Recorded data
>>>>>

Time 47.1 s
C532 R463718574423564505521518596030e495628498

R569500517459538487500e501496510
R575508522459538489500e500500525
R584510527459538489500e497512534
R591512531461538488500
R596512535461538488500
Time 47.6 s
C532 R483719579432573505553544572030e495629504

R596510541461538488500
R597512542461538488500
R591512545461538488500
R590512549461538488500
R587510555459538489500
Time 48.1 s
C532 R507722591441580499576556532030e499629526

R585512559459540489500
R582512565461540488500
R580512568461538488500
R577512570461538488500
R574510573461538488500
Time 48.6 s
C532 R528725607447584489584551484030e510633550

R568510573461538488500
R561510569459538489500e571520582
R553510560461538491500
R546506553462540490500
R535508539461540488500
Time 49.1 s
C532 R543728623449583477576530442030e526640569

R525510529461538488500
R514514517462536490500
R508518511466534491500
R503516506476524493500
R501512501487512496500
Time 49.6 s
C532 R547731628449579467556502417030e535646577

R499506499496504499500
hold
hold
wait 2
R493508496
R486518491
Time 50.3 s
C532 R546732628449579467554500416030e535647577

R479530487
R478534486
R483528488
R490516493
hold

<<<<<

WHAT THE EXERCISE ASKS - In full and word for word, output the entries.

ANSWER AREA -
Time 47.1 s
C532 R463718574423564505521518596030e495628498

R569500517459538487500e501496510
R575508522459538489500e500500525
R584510527459538489500e497512534
R591512531461538488500
R596512535461538488500
Time 47.6 s
C532 R483719579432573505553544572030e495629504

R596510541461538488500
R597512542461538488500
R591512545461538488500
R590512549461538488500
R587510555459538489500
Time 48.1 s
C532 R507722591441580499576556532030e499629526

R585512559459540489500
R582512565461540488500
R580512568461538488500
R577512570461538488500
R574510573461538488500
Time 48.6 s
C532 R528725607447584489584551484030e510633550

R568510573461538488500
R561510569459538489500e571520582
R553510560461538491500
R546506553462540490500
R535508539461540488500
Time 49.1 s
C532 R543728623449583477576530442030e526640569

R525510529461538488500
R514514517462536490500
R508518511466534491500
R503516506476524493500
R501512501487512496500
Time 49.6 s
C532 R547731628449579467556502417030e535646577

R499506499496504499500
hold
hold
wait 2
R493508496
R486518491
Time 50.3 s
C532 R546732628449579467554500416030e535647577

R479530487
R478534486
R483528488
R490516493
hold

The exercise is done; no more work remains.